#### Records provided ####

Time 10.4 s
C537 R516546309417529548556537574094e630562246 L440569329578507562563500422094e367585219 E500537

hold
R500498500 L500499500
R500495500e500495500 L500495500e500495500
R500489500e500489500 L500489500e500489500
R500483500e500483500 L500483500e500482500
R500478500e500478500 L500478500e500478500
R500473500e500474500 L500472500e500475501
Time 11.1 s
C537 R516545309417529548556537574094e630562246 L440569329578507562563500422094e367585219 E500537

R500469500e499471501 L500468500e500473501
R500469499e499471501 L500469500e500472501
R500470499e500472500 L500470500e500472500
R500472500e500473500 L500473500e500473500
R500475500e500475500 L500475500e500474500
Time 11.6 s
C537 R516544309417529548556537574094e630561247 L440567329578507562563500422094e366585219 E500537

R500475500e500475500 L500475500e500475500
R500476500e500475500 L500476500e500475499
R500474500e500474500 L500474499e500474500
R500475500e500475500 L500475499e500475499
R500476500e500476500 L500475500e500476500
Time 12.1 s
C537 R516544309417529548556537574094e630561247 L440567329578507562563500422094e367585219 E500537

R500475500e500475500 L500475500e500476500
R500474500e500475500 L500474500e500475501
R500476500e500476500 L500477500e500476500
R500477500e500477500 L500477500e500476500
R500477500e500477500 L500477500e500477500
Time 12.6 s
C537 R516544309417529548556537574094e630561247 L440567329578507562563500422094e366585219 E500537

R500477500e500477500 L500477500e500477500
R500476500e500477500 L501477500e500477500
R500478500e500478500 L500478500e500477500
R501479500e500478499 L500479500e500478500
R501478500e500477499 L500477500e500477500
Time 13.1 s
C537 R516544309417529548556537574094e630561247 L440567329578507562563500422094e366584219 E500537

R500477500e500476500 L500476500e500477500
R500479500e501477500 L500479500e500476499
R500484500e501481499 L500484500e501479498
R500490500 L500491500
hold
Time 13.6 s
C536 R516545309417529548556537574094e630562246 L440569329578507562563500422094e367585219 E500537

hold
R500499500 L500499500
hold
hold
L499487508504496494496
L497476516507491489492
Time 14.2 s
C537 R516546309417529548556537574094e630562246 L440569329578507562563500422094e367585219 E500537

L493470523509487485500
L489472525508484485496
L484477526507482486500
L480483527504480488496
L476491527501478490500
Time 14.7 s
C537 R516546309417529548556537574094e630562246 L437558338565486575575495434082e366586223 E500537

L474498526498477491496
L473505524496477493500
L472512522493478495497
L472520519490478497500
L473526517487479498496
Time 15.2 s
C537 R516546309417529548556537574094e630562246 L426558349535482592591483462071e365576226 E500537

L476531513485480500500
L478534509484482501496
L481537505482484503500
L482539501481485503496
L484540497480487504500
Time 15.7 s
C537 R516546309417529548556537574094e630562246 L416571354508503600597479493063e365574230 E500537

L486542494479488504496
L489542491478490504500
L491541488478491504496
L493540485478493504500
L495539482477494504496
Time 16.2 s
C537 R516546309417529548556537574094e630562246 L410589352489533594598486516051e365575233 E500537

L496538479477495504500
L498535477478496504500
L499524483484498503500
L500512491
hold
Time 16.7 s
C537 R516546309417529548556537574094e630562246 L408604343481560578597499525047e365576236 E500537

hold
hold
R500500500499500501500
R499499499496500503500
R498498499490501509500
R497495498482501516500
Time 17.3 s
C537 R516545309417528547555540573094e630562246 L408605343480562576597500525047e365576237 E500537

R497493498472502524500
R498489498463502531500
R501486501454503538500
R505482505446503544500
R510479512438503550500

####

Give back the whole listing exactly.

Time 10.4 s
C537 R516546309417529548556537574094e630562246 L440569329578507562563500422094e367585219 E500537

hold
R500498500 L500499500
R500495500e500495500 L500495500e500495500
R500489500e500489500 L500489500e500489500
R500483500e500483500 L500483500e500482500
R500478500e500478500 L500478500e500478500
R500473500e500474500 L500472500e500475501
Time 11.1 s
C537 R516545309417529548556537574094e630562246 L440569329578507562563500422094e367585219 E500537

R500469500e499471501 L500468500e500473501
R500469499e499471501 L500469500e500472501
R500470499e500472500 L500470500e500472500
R500472500e500473500 L500473500e500473500
R500475500e500475500 L500475500e500474500
Time 11.6 s
C537 R516544309417529548556537574094e630561247 L440567329578507562563500422094e366585219 E500537

R500475500e500475500 L500475500e500475500
R500476500e500475500 L500476500e500475499
R500474500e500474500 L500474499e500474500
R500475500e500475500 L500475499e500475499
R500476500e500476500 L500475500e500476500
Time 12.1 s
C537 R516544309417529548556537574094e630561247 L440567329578507562563500422094e367585219 E500537

R500475500e500475500 L500475500e500476500
R500474500e500475500 L500474500e500475501
R500476500e500476500 L500477500e500476500
R500477500e500477500 L500477500e500476500
R500477500e500477500 L500477500e500477500
Time 12.6 s
C537 R516544309417529548556537574094e630561247 L440567329578507562563500422094e366585219 E500537

R500477500e500477500 L500477500e500477500
R500476500e500477500 L501477500e500477500
R500478500e500478500 L500478500e500477500
R501479500e500478499 L500479500e500478500
R501478500e500477499 L500477500e500477500
Time 13.1 s
C537 R516544309417529548556537574094e630561247 L440567329578507562563500422094e366584219 E500537

R500477500e500476500 L500476500e500477500
R500479500e501477500 L500479500e500476499
R500484500e501481499 L500484500e501479498
R500490500 L500491500
hold
Time 13.6 s
C536 R516545309417529548556537574094e630562246 L440569329578507562563500422094e367585219 E500537

hold
R500499500 L500499500
hold
hold
L499487508504496494496
L497476516507491489492
Time 14.2 s
C537 R516546309417529548556537574094e630562246 L440569329578507562563500422094e367585219 E500537

L493470523509487485500
L489472525508484485496
L484477526507482486500
L480483527504480488496
L476491527501478490500
Time 14.7 s
C537 R516546309417529548556537574094e630562246 L437558338565486575575495434082e366586223 E500537

L474498526498477491496
L473505524496477493500
L472512522493478495497
L472520519490478497500
L473526517487479498496
Time 15.2 s
C537 R516546309417529548556537574094e630562246 L426558349535482592591483462071e365576226 E500537

L476531513485480500500
L478534509484482501496
L481537505482484503500
L482539501481485503496
L484540497480487504500
Time 15.7 s
C537 R516546309417529548556537574094e630562246 L416571354508503600597479493063e365574230 E500537

L486542494479488504496
L489542491478490504500
L491541488478491504496
L493540485478493504500
L495539482477494504496
Time 16.2 s
C537 R516546309417529548556537574094e630562246 L410589352489533594598486516051e365575233 E500537

L496538479477495504500
L498535477478496504500
L499524483484498503500
L500512491
hold
Time 16.7 s
C537 R516546309417529548556537574094e630562246 L408604343481560578597499525047e365576236 E500537

hold
hold
R500500500499500501500
R499499499496500503500
R498498499490501509500
R497495498482501516500
Time 17.3 s
C537 R516545309417528547555540573094e630562246 L408605343480562576597500525047e365576237 E500537

R497493498472502524500
R498489498463502531500
R501486501454503538500
R505482505446503544500
R510479512438503550500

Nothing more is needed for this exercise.